Достоевский и его парадоксы | страница 67



Ведь глуп человек, глуп феноменально. То есть он хоть вовсе не глуп, но уж зато неблагодарен так, что поискать другого, так не найти. Ведь я, например, нисколько не удивлюсь, если вдруг ни с того ни с сего среди всеобщего будущего благоразумия возникнет какой-нибудь джентельмен с неблагородной или, лучше сказать, ретроградной и насмешливой физиономией, упрет руки в боки и скажет нам всем: а что, господа, не столкнуть ли нам всё это благоразумие с одного разу, ногой, прахом, единственно с той целью, чтобы все эти логарифмы отправились к чёрту и чтоб нам опять по своей глупой воле пожить!

Все, что тут сказано, – и это уже установлено не только в русской, но и в европейской традиции – сказано о человеке, не просто серьезное, но новаторское и основополагающее слово в философии девятнадцатого века, которое чуть позже будет сказано и развито т. н. философами-экзистенциалистами – так вот, почему же Достоевский предпочитает, чтобы его герой высказывал свои мысли, паясничая и кривляясь? В том числе кривляясь над идеей своеволия, называя ее «глупой» и отдавая ее джентельмену «неблагородной» и «ретроградной» физиономии?

И опять, я воздерживаюсь – пока! – от анализа на уровне «что» и всего только обращаю внимание на демократическую силу литературы.
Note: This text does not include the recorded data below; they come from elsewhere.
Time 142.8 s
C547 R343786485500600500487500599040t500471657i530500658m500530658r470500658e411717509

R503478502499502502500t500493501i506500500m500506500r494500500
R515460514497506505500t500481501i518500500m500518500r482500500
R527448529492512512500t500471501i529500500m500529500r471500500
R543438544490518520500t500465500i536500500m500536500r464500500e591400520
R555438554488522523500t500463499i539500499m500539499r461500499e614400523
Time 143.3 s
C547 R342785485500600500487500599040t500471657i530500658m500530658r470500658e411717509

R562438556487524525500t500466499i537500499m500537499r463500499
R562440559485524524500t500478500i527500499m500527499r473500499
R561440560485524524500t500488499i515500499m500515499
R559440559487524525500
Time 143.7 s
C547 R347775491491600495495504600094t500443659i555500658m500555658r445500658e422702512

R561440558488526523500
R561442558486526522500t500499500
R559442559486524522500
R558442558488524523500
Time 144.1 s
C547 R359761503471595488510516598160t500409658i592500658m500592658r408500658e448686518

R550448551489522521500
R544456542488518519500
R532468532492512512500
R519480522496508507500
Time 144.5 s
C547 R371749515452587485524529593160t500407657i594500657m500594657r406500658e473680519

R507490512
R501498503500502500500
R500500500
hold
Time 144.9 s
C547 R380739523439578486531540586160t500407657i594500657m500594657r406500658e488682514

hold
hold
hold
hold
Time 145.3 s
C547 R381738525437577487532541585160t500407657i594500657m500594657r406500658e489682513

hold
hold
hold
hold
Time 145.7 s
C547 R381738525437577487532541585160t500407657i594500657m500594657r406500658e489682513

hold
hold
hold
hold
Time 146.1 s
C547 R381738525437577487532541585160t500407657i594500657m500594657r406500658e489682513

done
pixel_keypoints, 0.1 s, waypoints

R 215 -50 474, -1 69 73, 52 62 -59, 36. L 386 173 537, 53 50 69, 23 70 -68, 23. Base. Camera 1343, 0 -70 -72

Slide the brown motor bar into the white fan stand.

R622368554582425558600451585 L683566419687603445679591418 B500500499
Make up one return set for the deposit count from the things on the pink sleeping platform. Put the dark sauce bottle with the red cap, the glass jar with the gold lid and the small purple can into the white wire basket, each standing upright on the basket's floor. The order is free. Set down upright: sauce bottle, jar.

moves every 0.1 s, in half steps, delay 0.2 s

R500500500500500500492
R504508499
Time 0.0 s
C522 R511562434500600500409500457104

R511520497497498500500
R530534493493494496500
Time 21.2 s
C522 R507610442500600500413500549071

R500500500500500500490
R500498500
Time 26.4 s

Сколько людей (обычных людей, не специалистов-гуманитариев) прочтут повесть, испытывая эстетическое наслаждение от нее как от литературного произведения исповедальнического характера; и сколько людей заметят и оценят силу независимых мыслей, там высказанных? Разумеется, пропорция будет совсем не в пользу второго. Недавно я «прогуглил» «Записки из подполья» по-английски и прочитал несколько комментариев, написанных американскими читателями, не только рядовыми, но не имеющими даже отдаленного понятия о характере страстей (и глупостей) в традиции прочтения Достоевского у него на родине. И что же: один читатель написал, что, хоть «Записки» были написаны в девятнадцатом веке, они актуальны не только сейчас, но и на многие будущие времена, потому что – «а сколько же среди нас таких людей, как подпольный человек?!». Вот что я назову успехом или даже торжеством литературы: сколько будет жить европейская цивилизация, сколько будет актуальна система отсчета Добро-Зло, столько в ее литературе будет безошибочно актуален кающийся персонаж. Избегая всевозможные фрейдистские термины (transference, например), скажу просто, что людям не только всегда приятно узнавать, что есть кто-то «хуже» них, но и приятно отдать должное такого рода искренности в деле Добра и Зла, на которую они сами не способны. И в этом у подпольного человека в мировой литературе нет соперника.